If you have chosen to go to mediation you have already taken a significant step towards being able to get the most from it. There are a number of things to consider in order to prepare for mediation and to think about whilst you are engaged in the process.
Before you start – getting your attitude right
Perhaps the single most important thing to consider when the enter mediation is your attitude towards it. Mediation is an opportunity to listen, and to be listened to; to hopefully understand the other person’s perspective and feelings and to communicate your own in order to find solutions to difficulties.
What mediation most definitely is NOT is:
• a refereed argument
• an opportunity to blame, accuse and criticize
It may seem a tall order when emotions are running high, but the mediator will be there to help you stay focused on the nature and purpose of the session(s). If you approach meditation with the right attitude you are a good way to being able to make the best of it.
It would be hard to list all of the things that might help when you think about and are engaged in the process of mediation, but some things are worth thinking about; rather than a list of. To find out more click here!

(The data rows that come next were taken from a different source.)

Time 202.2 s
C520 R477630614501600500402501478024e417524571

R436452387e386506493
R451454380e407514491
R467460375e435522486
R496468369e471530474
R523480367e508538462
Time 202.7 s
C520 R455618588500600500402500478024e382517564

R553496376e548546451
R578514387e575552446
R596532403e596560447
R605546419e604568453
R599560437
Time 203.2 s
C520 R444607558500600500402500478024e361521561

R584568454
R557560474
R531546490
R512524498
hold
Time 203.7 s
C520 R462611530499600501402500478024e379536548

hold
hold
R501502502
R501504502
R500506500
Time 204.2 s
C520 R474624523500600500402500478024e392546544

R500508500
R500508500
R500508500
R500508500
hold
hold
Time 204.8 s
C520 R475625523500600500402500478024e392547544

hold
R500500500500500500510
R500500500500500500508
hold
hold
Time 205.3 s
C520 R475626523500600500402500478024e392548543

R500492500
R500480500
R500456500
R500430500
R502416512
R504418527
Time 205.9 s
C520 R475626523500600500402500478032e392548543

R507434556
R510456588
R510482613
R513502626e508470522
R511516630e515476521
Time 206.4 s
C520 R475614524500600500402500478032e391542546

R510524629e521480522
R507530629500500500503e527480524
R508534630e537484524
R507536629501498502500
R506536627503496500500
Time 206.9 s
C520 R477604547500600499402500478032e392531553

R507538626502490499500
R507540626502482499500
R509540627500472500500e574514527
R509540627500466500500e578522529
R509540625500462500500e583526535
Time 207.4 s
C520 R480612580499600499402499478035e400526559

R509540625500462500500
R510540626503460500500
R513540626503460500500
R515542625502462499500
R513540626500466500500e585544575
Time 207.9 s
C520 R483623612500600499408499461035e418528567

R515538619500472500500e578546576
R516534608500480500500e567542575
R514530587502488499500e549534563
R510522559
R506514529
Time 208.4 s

“Do’s and don’ts” here are some positives to focus on that may help:
Understanding – mediation is about understanding and being understood. In this way two people may find solutions to some of their difficulties;
Focus – work at maintaining a focus on what really matters. If there are children involved then make them the focus – what are the best outcomes for them?
Listen – This is key; you will want to have your say and feel you have been
listened to, and so will the other person; work at showing you are really listening;
Respect – Another major factor of mediation is respect. Respect the other’s feelings, attitudes and right to their opinion – hopefully it will result in the same level of respect being afforded to you;
Tact – There are ways to say difficult things that can avoid confrontation and upset; be tactful in what you say and communicate; own what you say and respect the other’s reactions to it;
Flexibility – Another word to use here would be creativity: the best outcome of mediation is that two people are able to resolve some, if not all, of their differences and find ways through them; this requires creative thinking and flexibility together with keeping an open mind;
Negotiation – Being able to negotiate and make compromises can go a long way towards a solution; be prepared to negotiate, compromise and respect the other person’s views and needs;
Homework – Good preparation for mediation will help. Gather your thoughts and identify important issues and facts. Avoid getting angry and listing negative things you wish to say in a session – they will not help;
Stay positive – Mediation is an opportunity to make things better and find solutions that work for everyone. Remain focussed on this and approach mediation with that thinking;
There’s a lot to think about. The most important thing to remember is that by agreeing to enter mediation you have already taken a very positive step. Build upon it and give it a chance to work.